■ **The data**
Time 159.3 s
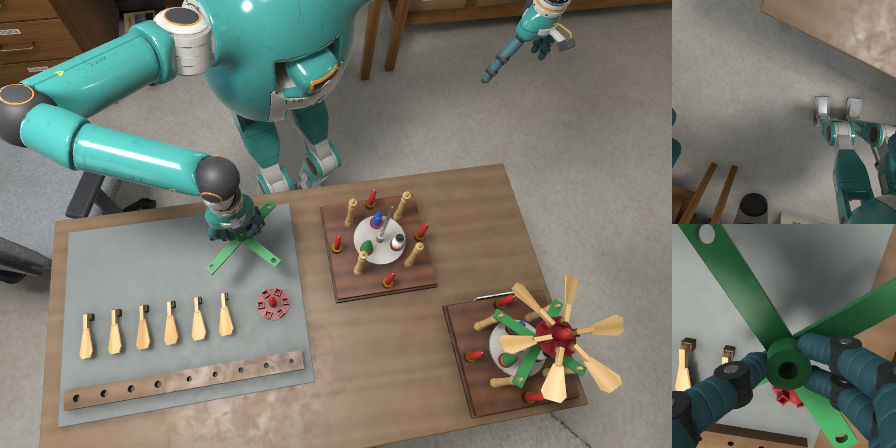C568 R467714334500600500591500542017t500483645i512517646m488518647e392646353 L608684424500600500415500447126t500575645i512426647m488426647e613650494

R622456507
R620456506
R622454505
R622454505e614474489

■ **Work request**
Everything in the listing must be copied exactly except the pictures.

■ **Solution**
Time 159.3 s
C568 R467714334500600500591500542017t500483645i512517646m488518647e392646353 L608684424500600500415500447126t500575645i512426647m488426647e613650494

R622456507
R620456506
R622454505
R622454505e614474489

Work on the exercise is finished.